本論文は、中国東北における寒冷地稲作の発展を長期的な視角に立ち、農業技術のあり方に主眼をおいて、国際的な枠組の中で歴史段階的に解明した。
中国東北における稲作は、1910年代以降、朝鮮人・日本人によってもたらされた日本の耐寒性品種の導入によって定着・拡大した。これら日本品種は耐肥性品種でもあった。耐肥性品種が戦前の中国東北に普及することとなり、これらが新中国期における東北稲作の基盤となった。
新中国期に入ってから東北稲作の発展は本格化した。
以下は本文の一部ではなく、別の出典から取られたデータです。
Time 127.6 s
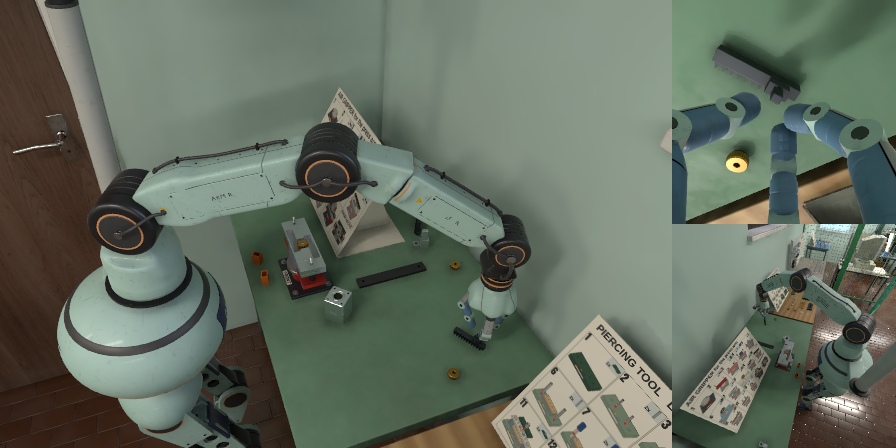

稲作技術の課題に対応して、中国国内での稲作技術の革新と朝鮮民主主義人民共和国や日本からの稲作技術の導入・改良が繰り返され、それらの技術が国内の農業技術普及システムによって農村に普及された。とりわけ、1980年前後から中国に導入されたビニールハウス・箱育苗・機械田植からなるパッケージ技術やph値調整技術、水管理技術は重要だった。
今日の中国東北では標準化された稲作技術が形成・定着しており、稲作の土地生産性はもはや日本、韓国に劣らぬ水準に達している。このように標準化された稲作技術を背景に、ここ数年は大規模化経営を指向する新しい動向がみられる。